Hetzelfde heeft te gelden voor onroerend goed. Als ik een woning heb die verhuurd is, zal ik als rendement de huur ontvangen, dat de woning in waarde stijgt is nog geen rendement. Sterker nog naast de huur zijn veel vastgoedinvesteerders bezig met een grote verduurzamingsslag. Deze kosten mogen dan nog eens in mindering op de ontvangen huur, dus ja rendement ik weet het niet zo net, maar zeker geen 20,4% in 2021.

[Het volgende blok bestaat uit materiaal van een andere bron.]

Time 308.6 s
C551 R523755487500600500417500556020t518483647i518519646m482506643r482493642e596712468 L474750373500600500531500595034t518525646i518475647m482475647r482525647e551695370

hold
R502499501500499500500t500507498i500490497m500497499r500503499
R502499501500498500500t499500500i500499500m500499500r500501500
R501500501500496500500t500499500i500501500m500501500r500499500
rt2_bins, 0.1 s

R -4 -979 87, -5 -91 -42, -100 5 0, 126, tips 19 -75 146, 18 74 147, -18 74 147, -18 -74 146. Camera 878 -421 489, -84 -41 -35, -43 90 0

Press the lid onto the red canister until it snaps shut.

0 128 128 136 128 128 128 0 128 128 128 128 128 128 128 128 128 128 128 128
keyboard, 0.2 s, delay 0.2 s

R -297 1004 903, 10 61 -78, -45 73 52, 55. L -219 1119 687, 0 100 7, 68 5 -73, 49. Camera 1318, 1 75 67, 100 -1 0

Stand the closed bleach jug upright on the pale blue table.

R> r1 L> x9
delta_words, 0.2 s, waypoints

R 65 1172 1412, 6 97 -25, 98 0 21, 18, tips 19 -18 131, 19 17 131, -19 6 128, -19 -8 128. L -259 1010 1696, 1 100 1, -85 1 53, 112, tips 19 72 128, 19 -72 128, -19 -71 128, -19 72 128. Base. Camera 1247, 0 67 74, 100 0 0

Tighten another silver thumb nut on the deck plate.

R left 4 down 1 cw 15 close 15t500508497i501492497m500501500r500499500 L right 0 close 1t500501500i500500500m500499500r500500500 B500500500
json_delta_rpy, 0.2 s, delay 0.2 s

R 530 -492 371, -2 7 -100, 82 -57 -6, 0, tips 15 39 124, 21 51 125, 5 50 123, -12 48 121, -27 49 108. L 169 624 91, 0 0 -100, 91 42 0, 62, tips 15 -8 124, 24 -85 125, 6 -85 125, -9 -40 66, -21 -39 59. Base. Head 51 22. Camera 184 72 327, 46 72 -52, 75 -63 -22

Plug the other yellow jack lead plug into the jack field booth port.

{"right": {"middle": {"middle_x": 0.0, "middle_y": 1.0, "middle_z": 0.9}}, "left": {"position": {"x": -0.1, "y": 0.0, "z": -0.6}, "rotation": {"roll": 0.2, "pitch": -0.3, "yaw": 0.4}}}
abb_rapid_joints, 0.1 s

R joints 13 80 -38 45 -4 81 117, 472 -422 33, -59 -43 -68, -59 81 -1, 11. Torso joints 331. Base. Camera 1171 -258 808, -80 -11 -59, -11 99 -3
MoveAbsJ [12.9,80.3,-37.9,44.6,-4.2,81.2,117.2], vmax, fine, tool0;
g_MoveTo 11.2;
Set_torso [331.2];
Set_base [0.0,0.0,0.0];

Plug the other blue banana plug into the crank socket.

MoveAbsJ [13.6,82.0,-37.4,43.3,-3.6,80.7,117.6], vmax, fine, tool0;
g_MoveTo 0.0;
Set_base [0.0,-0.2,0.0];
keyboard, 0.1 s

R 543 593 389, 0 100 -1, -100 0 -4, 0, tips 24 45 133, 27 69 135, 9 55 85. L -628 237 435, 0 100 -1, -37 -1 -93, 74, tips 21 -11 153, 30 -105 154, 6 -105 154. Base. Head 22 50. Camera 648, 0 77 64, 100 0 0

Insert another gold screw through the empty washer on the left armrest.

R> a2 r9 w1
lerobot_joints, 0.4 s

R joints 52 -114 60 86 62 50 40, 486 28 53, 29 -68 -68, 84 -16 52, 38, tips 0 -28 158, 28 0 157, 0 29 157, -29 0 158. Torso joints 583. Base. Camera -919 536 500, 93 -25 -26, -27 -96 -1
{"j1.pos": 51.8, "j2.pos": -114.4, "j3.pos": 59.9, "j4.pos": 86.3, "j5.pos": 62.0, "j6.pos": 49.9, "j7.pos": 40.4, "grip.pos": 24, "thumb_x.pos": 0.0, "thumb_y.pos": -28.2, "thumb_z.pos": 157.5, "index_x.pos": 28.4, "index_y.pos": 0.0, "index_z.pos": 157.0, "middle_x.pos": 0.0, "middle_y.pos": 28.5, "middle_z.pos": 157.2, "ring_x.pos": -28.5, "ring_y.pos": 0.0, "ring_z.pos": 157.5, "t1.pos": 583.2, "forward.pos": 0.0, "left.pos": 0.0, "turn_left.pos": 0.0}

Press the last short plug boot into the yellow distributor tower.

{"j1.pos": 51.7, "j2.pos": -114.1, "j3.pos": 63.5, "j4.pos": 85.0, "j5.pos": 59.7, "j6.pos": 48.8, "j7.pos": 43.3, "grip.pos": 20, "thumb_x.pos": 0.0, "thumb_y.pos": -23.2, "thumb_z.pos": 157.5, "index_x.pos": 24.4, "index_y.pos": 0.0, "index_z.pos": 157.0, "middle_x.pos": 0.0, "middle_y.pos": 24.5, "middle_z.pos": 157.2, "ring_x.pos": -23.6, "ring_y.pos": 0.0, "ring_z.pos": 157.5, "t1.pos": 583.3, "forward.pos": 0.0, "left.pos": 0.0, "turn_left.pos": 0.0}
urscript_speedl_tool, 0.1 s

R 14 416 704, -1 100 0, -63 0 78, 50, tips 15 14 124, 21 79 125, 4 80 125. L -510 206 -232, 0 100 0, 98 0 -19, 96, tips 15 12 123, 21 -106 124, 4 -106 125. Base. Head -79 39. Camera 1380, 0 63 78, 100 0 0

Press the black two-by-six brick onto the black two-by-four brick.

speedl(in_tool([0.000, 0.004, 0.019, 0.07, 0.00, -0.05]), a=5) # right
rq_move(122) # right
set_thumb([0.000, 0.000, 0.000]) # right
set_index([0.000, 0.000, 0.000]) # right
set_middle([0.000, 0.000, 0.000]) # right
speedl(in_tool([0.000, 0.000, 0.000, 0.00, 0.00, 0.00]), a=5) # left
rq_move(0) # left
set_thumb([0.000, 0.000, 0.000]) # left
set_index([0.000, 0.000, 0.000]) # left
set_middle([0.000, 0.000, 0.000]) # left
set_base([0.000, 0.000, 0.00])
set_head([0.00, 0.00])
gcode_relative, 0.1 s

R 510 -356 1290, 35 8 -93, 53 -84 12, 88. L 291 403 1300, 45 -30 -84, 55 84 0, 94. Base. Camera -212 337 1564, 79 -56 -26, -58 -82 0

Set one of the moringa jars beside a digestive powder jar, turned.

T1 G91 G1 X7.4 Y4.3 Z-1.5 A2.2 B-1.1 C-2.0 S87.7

Ik verwacht dat de Belastingdienst veel bezwaarschriften tegemoet kan zien, ten aanzien van de nog op te leggen aanslagen in BOX III. En degene die reeds bezwaar (ik begrijp dat er toch 210.000 bezwaarschriften BOX III liggen) indiende tegen de opgelegde aanslagen kan, zo heeft de Staatssecretaris aangegeven, als de uitkomst van de hersteloperatie niet het gewenste resultaat heeft, een verzoek tot ambtshalve vermindering kunnen doen waartegen indien afgewezen beroep open staat.
Ik weet niet of de Belastingdienst de komende jaren aan de doelstellingen van de controledichtheid toekomen.